John6666 · December 10, 2025, 8:26am

The lack of parameters seems intentional.

The missing parameters are intentional.
Hugging Face’s MaskGenerationPipeline is not a thin wrapper around Meta’s SamAutomaticMaskGenerator / SAM2AutomaticMaskGenerator. It is a separate automatic-mask-generation implementation with a different set of knobs, designed to work uniformly across multiple SAM-style models. Parameters that the HF implementation does not actually use, like box_nms_thresh and points_per_side, are not exposed.

I will unpack that in concrete terms.

1. What each implementation actually exposes

Meta: `SamAutomaticMaskGenerator`

From the official SAM repo:

Constructor parameters include:

Sampling:
- points_per_side
- points_per_batch
- point_grids
Crop schedule:
- crop_n_layers
- crop_overlap_ratio
- crop_n_points_downscale_factor
Quality and stability:
- pred_iou_thresh
- stability_score_thresh
- stability_score_offset
NMS:
- box_nms_thresh (within a crop)
- crop_nms_thresh (between crops)
Small-region cleanup:
- min_mask_region_area
Output format:
- output_mode (binary_mask, uncompressed_rle, coco_rle)

So Meta’s AMG is a fairly “expert” interface with distinct knobs for:

grid density
crop strategy
per-crop and cross-crop NMS
morphological cleanup
and output encoding.

SAM2 and derivatives keep essentially the same parameter style (plus SAM2-specific flags such as use_m2m). For example, geospatial wrappers around SAM2 still configure points_per_side, box_nms_thresh, crop_n_points_downscale_factor, min_mask_region_area, and use_m2m. (samgeo.gishub.org)

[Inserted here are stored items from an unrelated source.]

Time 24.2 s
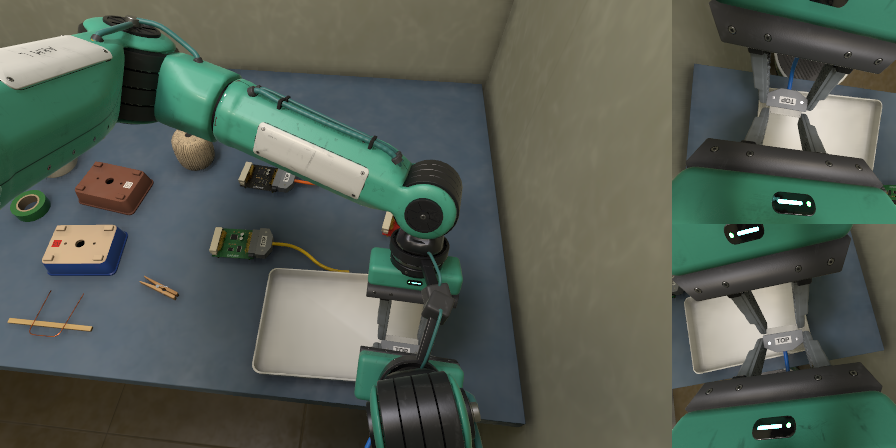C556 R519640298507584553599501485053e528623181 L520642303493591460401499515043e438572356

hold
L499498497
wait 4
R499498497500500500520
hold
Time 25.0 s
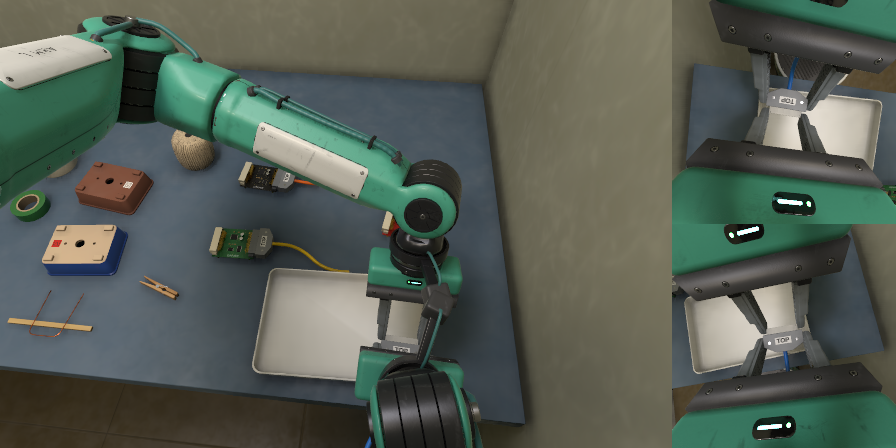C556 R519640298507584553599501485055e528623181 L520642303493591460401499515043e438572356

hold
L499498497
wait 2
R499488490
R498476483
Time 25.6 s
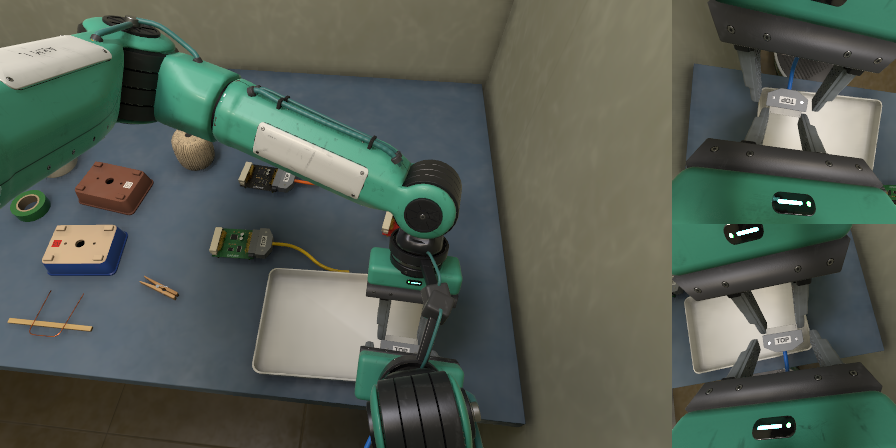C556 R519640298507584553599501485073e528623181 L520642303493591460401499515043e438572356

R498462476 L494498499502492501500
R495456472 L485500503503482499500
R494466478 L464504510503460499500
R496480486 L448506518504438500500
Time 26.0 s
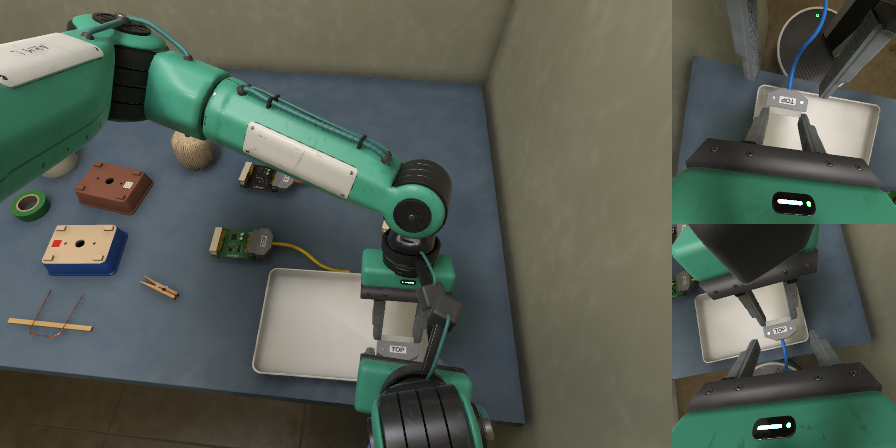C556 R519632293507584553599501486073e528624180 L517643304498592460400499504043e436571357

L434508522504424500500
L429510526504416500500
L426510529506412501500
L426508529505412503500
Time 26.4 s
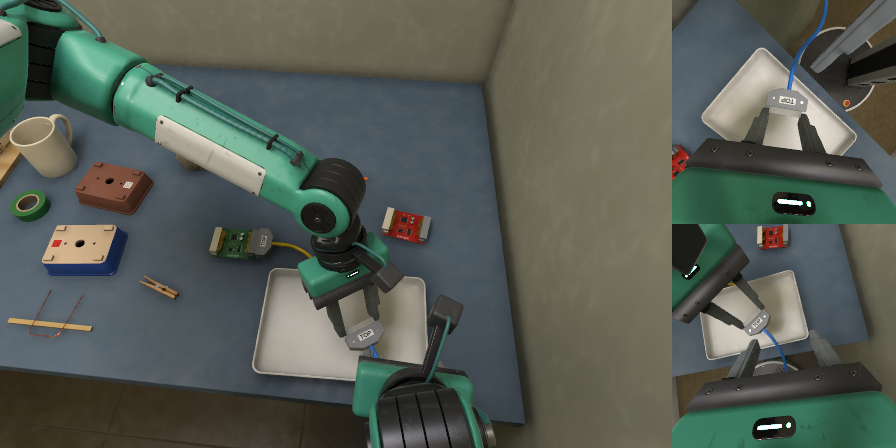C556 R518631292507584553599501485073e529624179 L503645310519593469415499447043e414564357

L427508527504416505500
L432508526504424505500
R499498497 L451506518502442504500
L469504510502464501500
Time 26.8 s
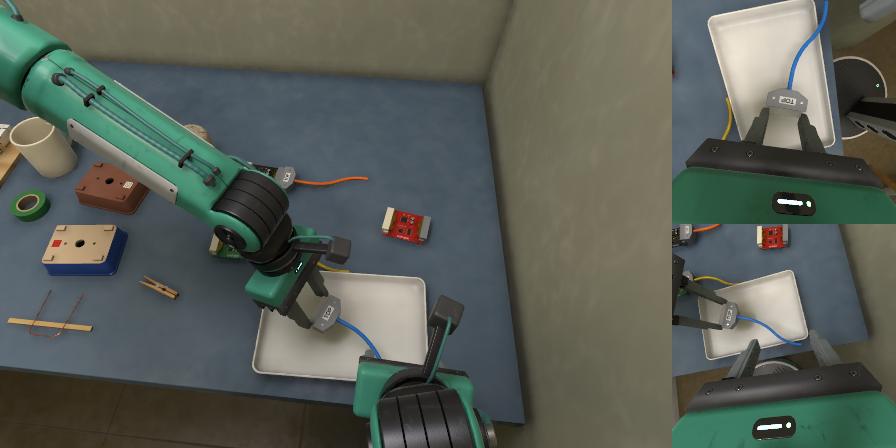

Hugging Face: `MaskGenerationPipeline.call`

From the Transformers mask_generation.py you attached:

Parameters picked up by _sanitize_parameters:

Preprocess kwargs (grid and crops):
- points_per_batch
- points_per_crop
- crops_n_layers
- crop_overlap_ratio
- crop_n_points_downscale_factor
- timeout
Forward kwargs (quality and cleanup):
- pred_iou_thresh
- stability_score_thresh
- stability_score_offset
- mask_threshold
- max_hole_area
- max_sprinkle_area
Postprocess kwargs:
- crops_nms_thresh
- output_rle_mask
- output_bboxes_mask

Any other keyword argument, such as points_per_side or box_nms_thresh, is silently ignored by the pipeline because it is not added in _sanitize_parameters.

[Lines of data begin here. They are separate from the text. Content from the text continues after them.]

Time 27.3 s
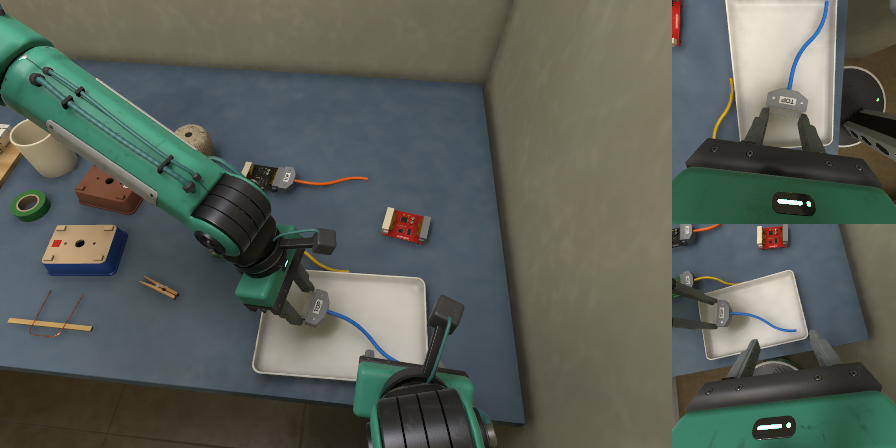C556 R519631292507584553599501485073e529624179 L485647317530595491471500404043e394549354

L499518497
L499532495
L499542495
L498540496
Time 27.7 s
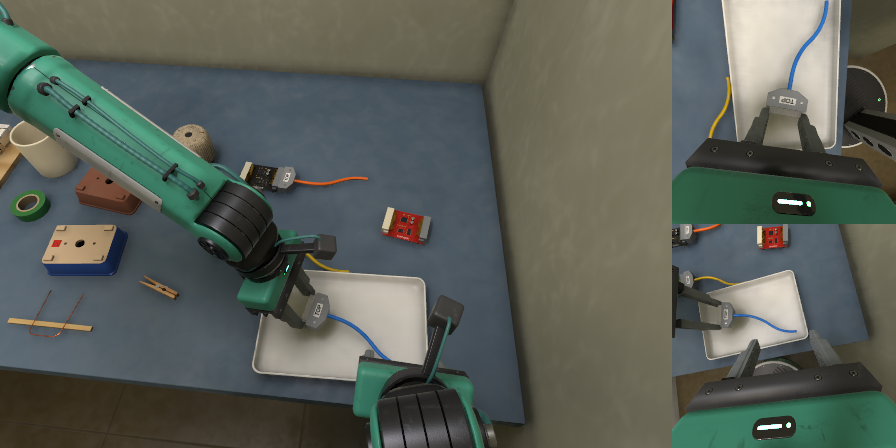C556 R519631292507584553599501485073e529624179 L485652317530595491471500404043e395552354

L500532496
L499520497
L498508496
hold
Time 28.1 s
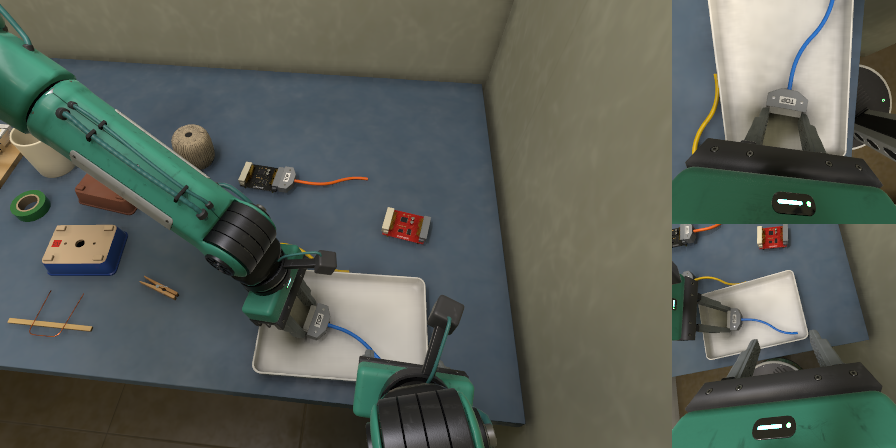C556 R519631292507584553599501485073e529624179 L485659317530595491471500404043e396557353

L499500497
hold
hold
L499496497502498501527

The HF tasks page for mask generation and the SAM/SAM2 docs show the same public surface: you configure points_per_batch, points_per_crop, crops_n_layers, pred_iou_thresh, stability_score_thresh, crops_nms_thresh, etc., not Meta’s full set. (Hugging Face)

2. Concrete parameter mismatches

2.1 `points_per_side` vs `points_per_crop`

Meta:
- points_per_side controls how many points are sampled along each axis. Total points per crop are points_per_side**2.
- There is also point_grids for custom grids.
HF:
- Uses points_per_crop directly, interpreted as “how many points to sample in this crop” when calling image_processor.generate_crop_boxes.
- Grid construction is handled internally by the SamImageProcessor / Sam2ImageProcessorFast, and the pipeline does not expose a point_grids concept. (GitHub)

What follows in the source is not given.